Take a sip, and close your eyes. Listen closely, and pay attention to your taste buds.
It might sound like a weird sci-fi experiment, but I’ve had this theory for sometime about how audio impacts our sense of taste. I recently had the chance to test my idea out on a few hundred students at a New Jersey career fair, dually introducing them to the idea of audiovisual job opportunities.
I’ve been on a soap box for sometime now about how the AV industry needs to educate more young people about the business. Naturally, I jumped at the chance to expose students to AV when I was invited to participate in Junior Achievement of New Jersey’s Inspire Trenton Career Day.
The Junior Achievement (JA) event brought over 700 eighth grade students to The College of New Jersey for hands-on experiences about career opportunities. One of the things I love about my work in AV is creating something for people to see and hear, so when it came time to decide how to present the idea of AV as a career to these students, I knew it had to be like a show and tell.
Initially, I had thought of just setting up a bunch of equipment and talking to kids about AV, but with the format of the event, we only had about 3 minutes with groups of 4-8 kids. As I was thinking more about how to speak to the students about AV, I was also thinking about my theory that sound affects taste, which stems from the amount of work I do with restaurant acoustics. I’m really interested in how noise and loud sounds in restaurants alter how diners perceive taste. I recognized that I would have a sizable, captive audience at the JA Inspire event, so why not combine these two interests?
The result was a really interactive experience for eighth graders to understand that AV is not a bunch of geeks with carts and projectors. There’s acoustics and designing sound, loudspeakers, components and so many other things. There are all these different aspects to the AV business that exists.
So we put together this experiment where we had students take a sip of gatorade. Then, we gave them headphones to put on with a fun playlist queued up; we had them take another sip and asked them if it tasted different. The result? Only about 5 kids out of several hundred said they couldn’t taste a difference. Even some of the adults around skeptically gave it a try, and you could see the lightbulbs go off in their heads. It was really fun!
Of course, we also took the opportunity to measure the sound levels in the headphones to show kids how they might be damaging their hearing by listening to music with the volume too high. We really packed a lot into the experience by also presenting various media on loudspeakers, an amplifier and a projection system that we displayed.
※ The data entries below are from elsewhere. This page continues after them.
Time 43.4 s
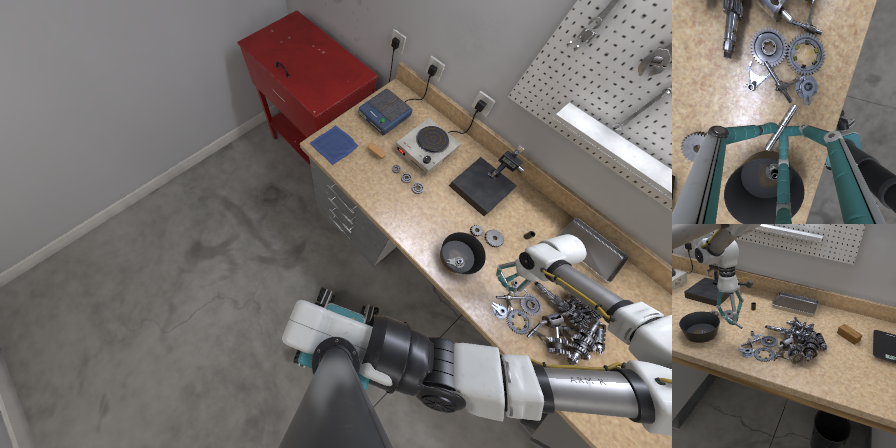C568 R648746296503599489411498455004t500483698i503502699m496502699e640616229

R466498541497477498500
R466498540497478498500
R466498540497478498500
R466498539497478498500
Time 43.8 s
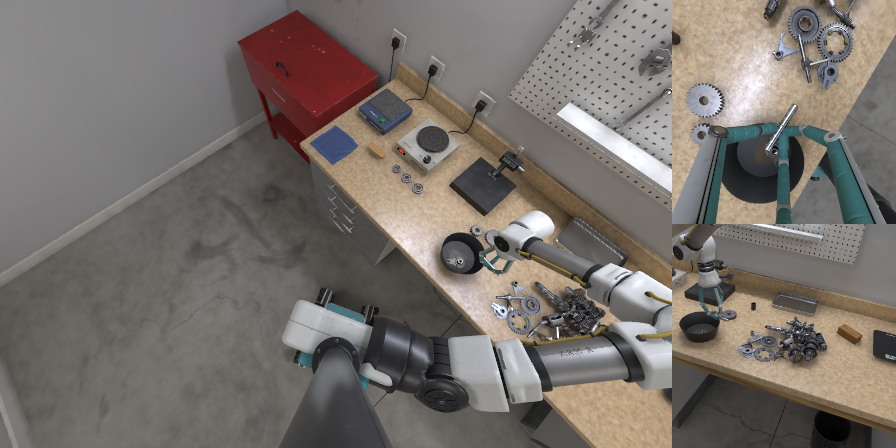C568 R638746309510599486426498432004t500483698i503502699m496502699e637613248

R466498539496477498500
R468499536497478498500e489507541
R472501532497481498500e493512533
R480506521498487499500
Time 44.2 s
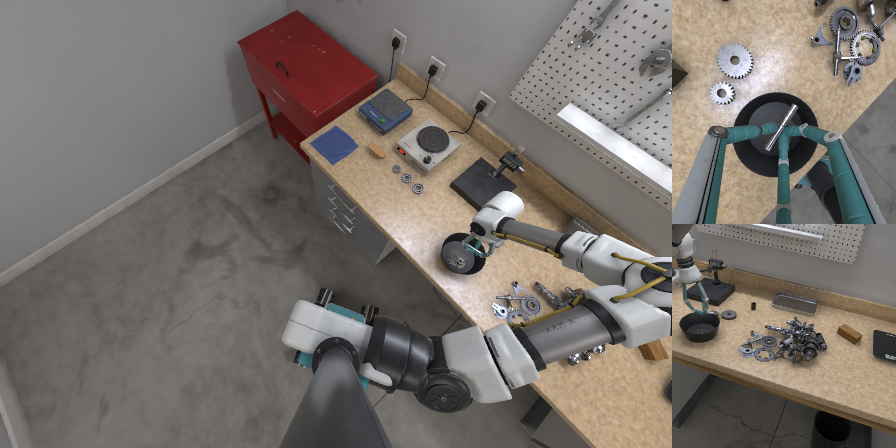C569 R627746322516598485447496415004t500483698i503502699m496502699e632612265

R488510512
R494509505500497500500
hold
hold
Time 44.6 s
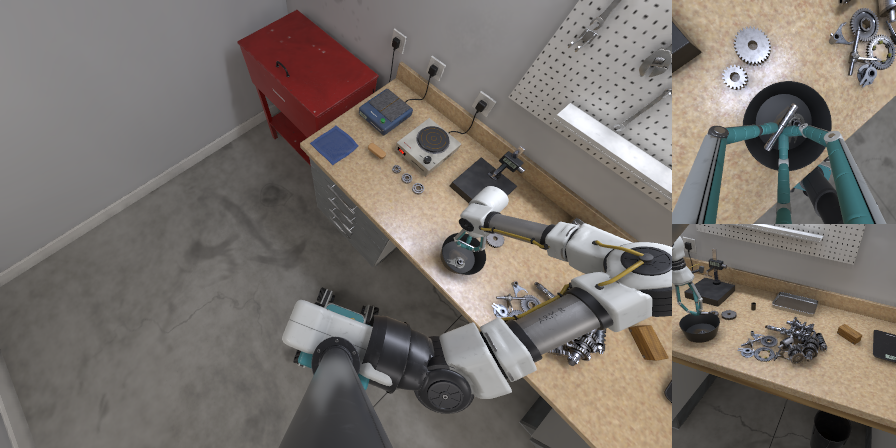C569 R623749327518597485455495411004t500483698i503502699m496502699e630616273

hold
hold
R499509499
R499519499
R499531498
In my elevator pitch, I explained how when you go eat at a restaurant or you go shopping, and you hear music or see visuals, that that’s someone’s job. Those things don’t just happen by accident.
I also made it clear to them that I love what I do, and it’s possible to make a good living by doing something that you love. I worry sometimes that in the push for career development, kids either want to be an entertainer, some kind of celebrity, or they just want to make money. My main message to kids was that regardless of the career path that they choose, they should choose wisely.
While most of the students certainly came along with preconceived notions of what they think they want to be, I hope that through the Taste Challenge, we were able to give them a new idea to consider as they go into High School. I’d like to think that someday, some of those kids might remember the Taste Challenge and think, ‘Oh yea, THAT’S what I want to do.’